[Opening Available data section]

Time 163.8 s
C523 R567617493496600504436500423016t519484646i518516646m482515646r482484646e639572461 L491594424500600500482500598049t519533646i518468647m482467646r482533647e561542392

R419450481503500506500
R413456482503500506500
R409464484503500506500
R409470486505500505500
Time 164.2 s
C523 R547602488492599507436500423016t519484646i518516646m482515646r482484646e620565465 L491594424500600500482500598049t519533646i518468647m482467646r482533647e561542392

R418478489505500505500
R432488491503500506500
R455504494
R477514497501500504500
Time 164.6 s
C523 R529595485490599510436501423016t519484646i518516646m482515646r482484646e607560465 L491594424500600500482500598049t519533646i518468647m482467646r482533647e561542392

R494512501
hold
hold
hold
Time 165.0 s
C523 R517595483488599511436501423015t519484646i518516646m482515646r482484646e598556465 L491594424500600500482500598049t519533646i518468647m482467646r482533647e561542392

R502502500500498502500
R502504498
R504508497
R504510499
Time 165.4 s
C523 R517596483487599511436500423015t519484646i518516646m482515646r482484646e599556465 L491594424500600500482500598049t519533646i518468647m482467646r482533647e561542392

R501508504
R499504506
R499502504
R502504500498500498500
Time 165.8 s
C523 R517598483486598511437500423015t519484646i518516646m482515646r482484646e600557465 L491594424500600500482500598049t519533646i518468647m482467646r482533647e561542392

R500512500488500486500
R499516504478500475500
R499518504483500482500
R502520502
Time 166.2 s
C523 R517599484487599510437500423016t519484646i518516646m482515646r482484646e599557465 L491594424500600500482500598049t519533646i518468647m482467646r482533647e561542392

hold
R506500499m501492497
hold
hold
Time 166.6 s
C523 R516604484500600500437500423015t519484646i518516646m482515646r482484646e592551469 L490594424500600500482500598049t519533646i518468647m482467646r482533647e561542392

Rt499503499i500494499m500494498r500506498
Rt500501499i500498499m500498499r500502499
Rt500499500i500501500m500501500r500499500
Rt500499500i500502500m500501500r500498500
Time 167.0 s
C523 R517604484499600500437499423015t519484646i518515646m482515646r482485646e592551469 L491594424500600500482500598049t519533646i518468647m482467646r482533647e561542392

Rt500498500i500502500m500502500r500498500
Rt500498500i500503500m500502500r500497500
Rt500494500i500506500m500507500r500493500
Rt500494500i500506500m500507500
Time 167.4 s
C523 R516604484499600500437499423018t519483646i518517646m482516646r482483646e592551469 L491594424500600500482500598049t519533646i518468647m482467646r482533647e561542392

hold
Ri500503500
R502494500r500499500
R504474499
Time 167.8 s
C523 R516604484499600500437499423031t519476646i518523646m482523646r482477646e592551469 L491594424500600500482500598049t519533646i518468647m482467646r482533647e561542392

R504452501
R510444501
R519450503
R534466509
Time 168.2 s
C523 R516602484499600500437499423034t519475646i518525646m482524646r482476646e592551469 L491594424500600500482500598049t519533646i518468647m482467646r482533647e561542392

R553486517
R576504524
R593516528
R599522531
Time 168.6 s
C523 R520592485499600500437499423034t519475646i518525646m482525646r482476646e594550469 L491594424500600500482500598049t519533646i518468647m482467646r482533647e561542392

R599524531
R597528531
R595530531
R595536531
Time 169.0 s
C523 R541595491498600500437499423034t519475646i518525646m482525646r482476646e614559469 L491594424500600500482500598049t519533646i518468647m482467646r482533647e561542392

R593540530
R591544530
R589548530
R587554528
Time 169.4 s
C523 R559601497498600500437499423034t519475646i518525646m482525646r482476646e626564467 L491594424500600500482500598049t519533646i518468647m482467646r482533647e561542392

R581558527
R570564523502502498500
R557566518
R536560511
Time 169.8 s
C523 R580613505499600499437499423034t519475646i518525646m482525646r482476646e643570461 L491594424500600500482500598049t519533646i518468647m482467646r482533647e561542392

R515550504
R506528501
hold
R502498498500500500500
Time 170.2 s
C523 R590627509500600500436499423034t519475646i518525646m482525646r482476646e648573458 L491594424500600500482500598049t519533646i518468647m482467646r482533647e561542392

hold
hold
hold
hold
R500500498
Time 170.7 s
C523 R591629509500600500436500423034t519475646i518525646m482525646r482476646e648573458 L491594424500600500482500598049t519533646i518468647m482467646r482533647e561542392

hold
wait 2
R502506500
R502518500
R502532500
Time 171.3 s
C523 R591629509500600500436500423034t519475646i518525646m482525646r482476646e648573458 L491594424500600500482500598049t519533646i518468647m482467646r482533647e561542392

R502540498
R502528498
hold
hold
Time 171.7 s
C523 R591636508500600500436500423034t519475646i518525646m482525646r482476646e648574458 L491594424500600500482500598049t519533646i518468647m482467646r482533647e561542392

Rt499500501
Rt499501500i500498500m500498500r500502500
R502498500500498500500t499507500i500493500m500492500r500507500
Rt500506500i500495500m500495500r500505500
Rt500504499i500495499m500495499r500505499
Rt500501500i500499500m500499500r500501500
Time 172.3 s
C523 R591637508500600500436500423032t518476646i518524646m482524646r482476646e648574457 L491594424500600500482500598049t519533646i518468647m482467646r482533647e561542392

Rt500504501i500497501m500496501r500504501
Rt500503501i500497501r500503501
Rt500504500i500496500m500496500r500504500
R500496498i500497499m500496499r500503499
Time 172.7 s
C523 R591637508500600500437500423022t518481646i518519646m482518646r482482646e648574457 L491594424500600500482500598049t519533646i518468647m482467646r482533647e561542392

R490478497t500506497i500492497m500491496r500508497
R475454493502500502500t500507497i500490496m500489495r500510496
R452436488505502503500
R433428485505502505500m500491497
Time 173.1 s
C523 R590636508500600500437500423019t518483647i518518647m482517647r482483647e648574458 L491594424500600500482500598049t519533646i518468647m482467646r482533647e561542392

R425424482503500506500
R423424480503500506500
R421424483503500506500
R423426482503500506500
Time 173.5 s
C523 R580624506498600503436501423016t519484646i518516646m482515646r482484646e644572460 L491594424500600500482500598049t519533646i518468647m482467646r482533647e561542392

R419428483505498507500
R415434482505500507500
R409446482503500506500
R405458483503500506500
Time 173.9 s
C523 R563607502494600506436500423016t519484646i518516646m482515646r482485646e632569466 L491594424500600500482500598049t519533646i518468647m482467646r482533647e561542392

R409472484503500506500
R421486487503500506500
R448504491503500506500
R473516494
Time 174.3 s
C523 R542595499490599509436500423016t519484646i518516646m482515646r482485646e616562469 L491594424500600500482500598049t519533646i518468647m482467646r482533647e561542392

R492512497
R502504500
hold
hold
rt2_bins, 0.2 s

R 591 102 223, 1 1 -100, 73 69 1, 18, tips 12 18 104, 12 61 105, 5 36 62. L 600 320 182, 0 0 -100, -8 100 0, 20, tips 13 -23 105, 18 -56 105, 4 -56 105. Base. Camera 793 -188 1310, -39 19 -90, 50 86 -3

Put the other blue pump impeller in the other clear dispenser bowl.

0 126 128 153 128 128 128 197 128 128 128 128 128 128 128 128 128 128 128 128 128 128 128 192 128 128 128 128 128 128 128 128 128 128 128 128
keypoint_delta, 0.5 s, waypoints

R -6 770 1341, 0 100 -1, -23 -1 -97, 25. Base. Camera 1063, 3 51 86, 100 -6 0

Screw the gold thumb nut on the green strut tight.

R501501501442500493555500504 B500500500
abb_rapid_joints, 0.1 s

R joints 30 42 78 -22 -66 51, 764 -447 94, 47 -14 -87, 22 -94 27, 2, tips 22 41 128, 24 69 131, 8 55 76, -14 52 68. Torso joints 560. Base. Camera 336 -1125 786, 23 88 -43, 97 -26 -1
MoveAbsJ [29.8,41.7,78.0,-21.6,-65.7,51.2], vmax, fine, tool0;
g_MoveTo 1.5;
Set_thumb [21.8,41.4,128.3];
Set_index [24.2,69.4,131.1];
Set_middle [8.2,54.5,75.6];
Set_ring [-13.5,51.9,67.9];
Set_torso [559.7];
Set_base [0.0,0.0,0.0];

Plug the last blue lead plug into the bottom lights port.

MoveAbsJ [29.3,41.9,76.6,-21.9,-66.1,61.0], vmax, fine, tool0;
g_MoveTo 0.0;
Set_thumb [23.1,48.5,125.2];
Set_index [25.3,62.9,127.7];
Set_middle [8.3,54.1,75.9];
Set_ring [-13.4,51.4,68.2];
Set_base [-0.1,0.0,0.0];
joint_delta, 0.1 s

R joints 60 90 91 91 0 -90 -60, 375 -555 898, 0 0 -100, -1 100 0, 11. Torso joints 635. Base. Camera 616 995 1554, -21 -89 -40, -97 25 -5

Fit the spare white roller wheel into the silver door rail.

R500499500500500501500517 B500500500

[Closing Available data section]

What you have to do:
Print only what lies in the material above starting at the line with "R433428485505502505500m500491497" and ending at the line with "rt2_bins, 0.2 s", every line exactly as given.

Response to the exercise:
R433428485505502505500m500491497
Time 173.1 s
C523 R590636508500600500437500423019t518483647i518518647m482517647r482483647e648574458 L491594424500600500482500598049t519533646i518468647m482467646r482533647e561542392

R425424482503500506500
R423424480503500506500
R421424483503500506500
R423426482503500506500
Time 173.5 s
C523 R580624506498600503436501423016t519484646i518516646m482515646r482484646e644572460 L491594424500600500482500598049t519533646i518468647m482467646r482533647e561542392

R419428483505498507500
R415434482505500507500
R409446482503500506500
R405458483503500506500
Time 173.9 s
C523 R563607502494600506436500423016t519484646i518516646m482515646r482485646e632569466 L491594424500600500482500598049t519533646i518468647m482467646r482533647e561542392

R409472484503500506500
R421486487503500506500
R448504491503500506500
R473516494
Time 174.3 s
C523 R542595499490599509436500423016t519484646i518516646m482515646r482485646e616562469 L491594424500600500482500598049t519533646i518468647m482467646r482533647e561542392

R492512497
R502504500
hold
hold
rt2_bins, 0.2 s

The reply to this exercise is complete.